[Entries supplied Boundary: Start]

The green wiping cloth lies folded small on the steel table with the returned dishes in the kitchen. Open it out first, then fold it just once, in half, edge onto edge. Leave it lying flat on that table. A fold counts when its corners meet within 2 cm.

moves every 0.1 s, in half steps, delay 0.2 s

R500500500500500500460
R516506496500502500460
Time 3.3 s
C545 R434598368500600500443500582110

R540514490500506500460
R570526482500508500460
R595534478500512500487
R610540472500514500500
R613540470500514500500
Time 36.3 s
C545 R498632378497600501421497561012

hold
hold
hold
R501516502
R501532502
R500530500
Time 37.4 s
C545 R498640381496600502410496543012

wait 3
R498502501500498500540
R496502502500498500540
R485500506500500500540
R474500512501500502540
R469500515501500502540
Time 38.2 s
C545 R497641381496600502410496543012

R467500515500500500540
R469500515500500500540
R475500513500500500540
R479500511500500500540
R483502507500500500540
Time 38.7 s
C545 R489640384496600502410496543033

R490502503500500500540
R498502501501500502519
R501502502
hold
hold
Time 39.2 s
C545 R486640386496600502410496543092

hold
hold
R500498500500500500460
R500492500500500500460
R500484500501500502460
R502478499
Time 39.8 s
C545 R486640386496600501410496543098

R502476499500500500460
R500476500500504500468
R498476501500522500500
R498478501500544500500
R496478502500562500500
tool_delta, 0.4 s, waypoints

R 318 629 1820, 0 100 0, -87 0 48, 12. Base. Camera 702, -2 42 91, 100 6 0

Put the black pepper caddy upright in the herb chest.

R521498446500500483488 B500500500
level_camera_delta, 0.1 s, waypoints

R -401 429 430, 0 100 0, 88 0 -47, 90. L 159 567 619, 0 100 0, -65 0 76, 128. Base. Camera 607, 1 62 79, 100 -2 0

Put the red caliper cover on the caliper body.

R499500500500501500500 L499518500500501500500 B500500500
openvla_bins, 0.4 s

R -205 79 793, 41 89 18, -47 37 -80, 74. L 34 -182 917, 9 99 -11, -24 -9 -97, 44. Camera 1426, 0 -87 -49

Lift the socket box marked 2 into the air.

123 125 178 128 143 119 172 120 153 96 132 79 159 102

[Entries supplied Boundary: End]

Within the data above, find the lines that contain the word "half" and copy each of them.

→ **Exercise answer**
The green wiping cloth lies folded small on the steel table with the returned dishes in the kitchen. Open it out first, then fold it just once, in half, edge onto edge. Leave it lying flat on that table. A fold counts when its corners meet within 2 cm.
moves every 0.1 s, in half steps, delay 0.2 s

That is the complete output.